ShopX To Introduce Voice Assistance As It Eyes Bigger Chunk of E-Retail
You're reading Entrepreneur India, an international franchise of Entrepreneur Media.
ShopX, an e-commerce start-up that connects small Indian retailers to both suppliers and customers, aims to bring voice-assisted navigation on its mobile application, as it attempts to dive deeper into what it thinks is a $100 billion space.
“The app is going to talk to you in your regional language and guide you about what to do next,” said Amit Sharma, co-founder and chief executive officer at ShopX.
In an interview with Entrepreneur India, Sharma talked about the need to build products that could be used by everyone, especially those who are often not taken into account by the big e-retailers as their target audience.
“E-commerce in India is not ‘everyone’ commerce.
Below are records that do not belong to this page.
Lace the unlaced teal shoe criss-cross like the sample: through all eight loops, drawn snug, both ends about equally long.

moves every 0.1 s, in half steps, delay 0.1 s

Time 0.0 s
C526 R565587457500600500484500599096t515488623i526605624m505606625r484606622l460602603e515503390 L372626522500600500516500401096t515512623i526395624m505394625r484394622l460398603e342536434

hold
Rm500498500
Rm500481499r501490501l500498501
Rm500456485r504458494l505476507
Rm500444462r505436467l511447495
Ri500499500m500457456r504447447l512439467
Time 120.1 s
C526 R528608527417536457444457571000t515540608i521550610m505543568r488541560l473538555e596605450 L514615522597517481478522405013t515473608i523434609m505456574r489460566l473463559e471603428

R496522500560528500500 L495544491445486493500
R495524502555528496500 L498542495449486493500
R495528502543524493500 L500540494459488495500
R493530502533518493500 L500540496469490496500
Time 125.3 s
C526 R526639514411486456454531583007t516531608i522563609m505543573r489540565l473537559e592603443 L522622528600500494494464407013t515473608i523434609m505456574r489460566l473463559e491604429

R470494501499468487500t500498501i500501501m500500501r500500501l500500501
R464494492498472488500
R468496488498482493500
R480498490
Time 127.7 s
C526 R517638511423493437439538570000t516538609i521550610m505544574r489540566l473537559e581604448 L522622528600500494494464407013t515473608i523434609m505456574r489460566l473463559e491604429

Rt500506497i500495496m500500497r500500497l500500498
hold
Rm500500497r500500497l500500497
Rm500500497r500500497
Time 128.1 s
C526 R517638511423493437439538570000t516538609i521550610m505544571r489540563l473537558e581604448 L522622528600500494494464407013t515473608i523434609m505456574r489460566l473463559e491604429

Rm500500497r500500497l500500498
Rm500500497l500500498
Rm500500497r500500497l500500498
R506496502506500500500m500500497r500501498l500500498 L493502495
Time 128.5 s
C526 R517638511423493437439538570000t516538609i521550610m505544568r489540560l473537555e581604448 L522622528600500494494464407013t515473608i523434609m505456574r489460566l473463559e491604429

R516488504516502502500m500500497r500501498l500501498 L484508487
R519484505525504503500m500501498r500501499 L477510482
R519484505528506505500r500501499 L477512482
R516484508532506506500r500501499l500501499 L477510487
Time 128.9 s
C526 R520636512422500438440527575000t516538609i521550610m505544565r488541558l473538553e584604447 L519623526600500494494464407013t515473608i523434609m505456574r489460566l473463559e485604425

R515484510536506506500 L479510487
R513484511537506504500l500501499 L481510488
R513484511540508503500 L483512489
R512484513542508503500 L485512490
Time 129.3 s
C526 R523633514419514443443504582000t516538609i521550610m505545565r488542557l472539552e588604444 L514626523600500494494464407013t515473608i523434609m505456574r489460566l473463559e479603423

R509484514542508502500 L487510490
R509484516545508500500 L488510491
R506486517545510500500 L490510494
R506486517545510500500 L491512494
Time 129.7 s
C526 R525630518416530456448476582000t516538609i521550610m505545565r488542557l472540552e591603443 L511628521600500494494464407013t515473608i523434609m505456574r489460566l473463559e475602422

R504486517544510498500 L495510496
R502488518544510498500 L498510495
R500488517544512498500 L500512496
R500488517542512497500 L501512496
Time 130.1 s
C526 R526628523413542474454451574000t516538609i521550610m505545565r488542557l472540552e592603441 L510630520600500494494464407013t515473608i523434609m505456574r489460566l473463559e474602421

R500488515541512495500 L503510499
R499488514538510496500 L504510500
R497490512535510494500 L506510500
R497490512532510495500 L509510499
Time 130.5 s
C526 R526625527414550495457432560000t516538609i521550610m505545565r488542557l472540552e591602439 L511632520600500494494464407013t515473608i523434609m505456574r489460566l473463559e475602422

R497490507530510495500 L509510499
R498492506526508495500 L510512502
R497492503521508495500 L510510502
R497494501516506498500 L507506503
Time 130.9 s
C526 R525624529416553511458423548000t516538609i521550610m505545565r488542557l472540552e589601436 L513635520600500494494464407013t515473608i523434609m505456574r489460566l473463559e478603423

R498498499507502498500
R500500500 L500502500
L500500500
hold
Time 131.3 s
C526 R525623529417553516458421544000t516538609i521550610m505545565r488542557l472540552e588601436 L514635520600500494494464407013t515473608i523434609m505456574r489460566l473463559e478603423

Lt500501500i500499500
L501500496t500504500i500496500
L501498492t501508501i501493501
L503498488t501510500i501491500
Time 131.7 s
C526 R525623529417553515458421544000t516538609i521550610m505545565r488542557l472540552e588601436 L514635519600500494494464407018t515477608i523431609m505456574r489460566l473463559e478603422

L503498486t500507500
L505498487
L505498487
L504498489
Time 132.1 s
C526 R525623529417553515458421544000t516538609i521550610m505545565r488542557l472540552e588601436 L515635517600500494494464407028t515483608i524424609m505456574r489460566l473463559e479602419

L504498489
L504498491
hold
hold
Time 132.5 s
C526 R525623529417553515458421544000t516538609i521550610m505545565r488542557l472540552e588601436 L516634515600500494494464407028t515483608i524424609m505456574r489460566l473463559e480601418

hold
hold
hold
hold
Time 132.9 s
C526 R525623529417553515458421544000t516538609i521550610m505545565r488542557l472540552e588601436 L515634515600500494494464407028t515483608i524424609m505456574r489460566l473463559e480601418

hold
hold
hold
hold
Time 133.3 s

And in many ways, it is elitist commerce, it works for some people. But for most other people, there are significant barriers, which prevents them from participating in the modern economy,” he said.
Bengaluru-based ShopX claims it currently works with 150,000 retailers across the country.
While the total value of transactions on the platform is slated to breach the billion dollar mark this year, Sharma said they expected the number to grow manifold to $20 billion annually in the next five to six years.
“Technology Is For Everyone”
For ShopX, the idea is to make tech-based commerce easier for people, in turn, quashing the belief that those in smaller towns would not use technology if given a chance.
When designing tech for people outside of metropolitan cities, one cannot apply their learning from developed markets such as the US and Europe, according to Sharma. It must be designed keeping this very different audience in mind.
“One of our learnings has been that if you design it well, really care about the details and pay attention to detail in your product and technology design, then everybody can use technology,” he said.
Retailers who have signed up on the ShopX platform use the mobile application 20 times per month on average.
The platform can currently be used in four different Indian languages, with more in the pipeline. “One of the early lessons we had is that most of India is not comfortable buying (when information is) in English,” Sharma explained.
Apart from language localization, the company has also focused on the wildly varying consumption patterns in any Indian city, claiming that these patterns sometimes change within as little as 100 meters.
“How do you build a retail model in such a reality?” asked Sharma.
The company’s in-house tech allows it to show different offerings of products sitting in the same city but in different localities; sometimes even across streets.
Leveraging Tech To Find Solutions
The focus on voice assistance comes from two ideas, said Sharma.
“A lot of people in India are increasingly using voice to interact with systems,” he said, explaining how voice adds to the convenience of the customer.
However, the strata that this feature would really help is the one that doesn’t know how to read and write, according to Sharma. “The comfort with reading and writing is low for a lot of people... I think that for the masses, voice is just a far more intuitive way to interact.”
Voice-assisted navigation aside, the company possesses tech that pulls out multiple data points from a photograph.
“Using a single picture, you know the exact location of the store, you have digital coordinates, you know how big the store is, you know what stock keeping units he carries, what is his classification and many other things,” Sharma said. ShopX uses this data for smarter profiling.
Nearly all of the company’s tech is built in-house.
“That's why the largest team in ShopX is product engineering...about 30 per cent of our workforce is in product engineering, AI (artificial intelligence), ML (machine learning), data analytics,” he added.
Profitability Not Elusive
At a time when there have been calls across the world for start-ups wildly chasing rapid growth in topline numbers and burning cash without any regard for profitability, ShopX says it is different.
Sharma claims ShopX is already profitable when one considers gross margins without taking into account freight costs. “Even at a completely fully loaded variable cost basis, we are almost close to profitability.”
This was one of the key challenges the company faced: balancing scale with fundamentals. But Sharma believes they have done well in that regard.
Infosys co-founder Nandan Nilekani was one of the early backers of the start-up and Sharma believes that has also helped in inculcating principles that help them find a balance.
While there are several dimensions to its expansion plans including geographical and network expansion, an interesting new feature ShopX is exploring is digitization of credit for both B2B (business to business) and B2C (business to consumer).
“Our research shows that 60 per cent of our Kirana (local retail) stores offer some credit to their consumers,” said Sharma.
“You can use the same ShopX platform and provide a multitude of benefits to a retailer. And that's really what we're driving,” he added.
According to him, the platform was built with a global design in mind and since the void they are filling is not limited to India alone, expanding abroad is certainly on the cards. “It's too early; there's a lot of work to be done in India but we are looking at markets like Indonesia for some initial pilots maybe next year,” he said.